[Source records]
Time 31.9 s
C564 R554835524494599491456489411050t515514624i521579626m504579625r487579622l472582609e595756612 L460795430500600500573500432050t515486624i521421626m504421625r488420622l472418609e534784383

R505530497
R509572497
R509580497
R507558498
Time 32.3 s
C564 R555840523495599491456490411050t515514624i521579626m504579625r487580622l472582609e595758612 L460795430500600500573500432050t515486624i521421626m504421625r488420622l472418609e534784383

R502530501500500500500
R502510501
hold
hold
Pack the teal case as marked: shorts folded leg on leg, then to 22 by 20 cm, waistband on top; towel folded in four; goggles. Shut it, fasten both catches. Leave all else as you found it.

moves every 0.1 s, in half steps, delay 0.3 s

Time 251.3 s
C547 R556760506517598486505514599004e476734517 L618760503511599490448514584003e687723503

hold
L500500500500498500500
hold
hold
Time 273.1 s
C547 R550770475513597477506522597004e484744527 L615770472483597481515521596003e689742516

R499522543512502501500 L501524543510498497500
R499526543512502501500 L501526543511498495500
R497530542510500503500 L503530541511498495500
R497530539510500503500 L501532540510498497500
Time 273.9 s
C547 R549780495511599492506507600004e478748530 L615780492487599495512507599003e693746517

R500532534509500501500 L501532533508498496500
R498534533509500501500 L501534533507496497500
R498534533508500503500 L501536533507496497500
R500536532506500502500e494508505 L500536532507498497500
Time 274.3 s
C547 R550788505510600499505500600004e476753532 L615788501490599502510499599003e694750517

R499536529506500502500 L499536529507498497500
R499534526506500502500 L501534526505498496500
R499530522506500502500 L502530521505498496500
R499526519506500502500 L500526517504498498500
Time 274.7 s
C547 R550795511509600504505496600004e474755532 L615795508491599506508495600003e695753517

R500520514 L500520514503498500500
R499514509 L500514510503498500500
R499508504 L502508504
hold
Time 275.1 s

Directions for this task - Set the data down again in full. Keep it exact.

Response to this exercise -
Time 31.9 s
C564 R554835524494599491456489411050t515514624i521579626m504579625r487579622l472582609e595756612 L460795430500600500573500432050t515486624i521421626m504421625r488420622l472418609e534784383

R505530497
R509572497
R509580497
R507558498
Time 32.3 s
C564 R555840523495599491456490411050t515514624i521579626m504579625r487580622l472582609e595758612 L460795430500600500573500432050t515486624i521421626m504421625r488420622l472418609e534784383

R502530501500500500500
R502510501
hold
hold
Pack the teal case as marked: shorts folded leg on leg, then to 22 by 20 cm, waistband on top; towel folded in four; goggles. Shut it, fasten both catches. Leave all else as you found it.

moves every 0.1 s, in half steps, delay 0.3 s

Time 251.3 s
C547 R556760506517598486505514599004e476734517 L618760503511599490448514584003e687723503

hold
L500500500500498500500
hold
hold
Time 273.1 s
C547 R550770475513597477506522597004e484744527 L615770472483597481515521596003e689742516

R499522543512502501500 L501524543510498497500
R499526543512502501500 L501526543511498495500
R497530542510500503500 L503530541511498495500
R497530539510500503500 L501532540510498497500
Time 273.9 s
C547 R549780495511599492506507600004e478748530 L615780492487599495512507599003e693746517

R500532534509500501500 L501532533508498496500
R498534533509500501500 L501534533507496497500
R498534533508500503500 L501536533507496497500
R500536532506500502500e494508505 L500536532507498497500
Time 274.3 s
C547 R550788505510600499505500600004e476753532 L615788501490599502510499599003e694750517

R499536529506500502500 L499536529507498497500
R499534526506500502500 L501534526505498496500
R499530522506500502500 L502530521505498496500
R499526519506500502500 L500526517504498498500
Time 274.7 s
C547 R550795511509600504505496600004e474755532 L615795508491599506508495600003e695753517

R500520514 L500520514503498500500
R499514509 L500514510503498500500
R499508504 L502508504
hold
Time 275.1 s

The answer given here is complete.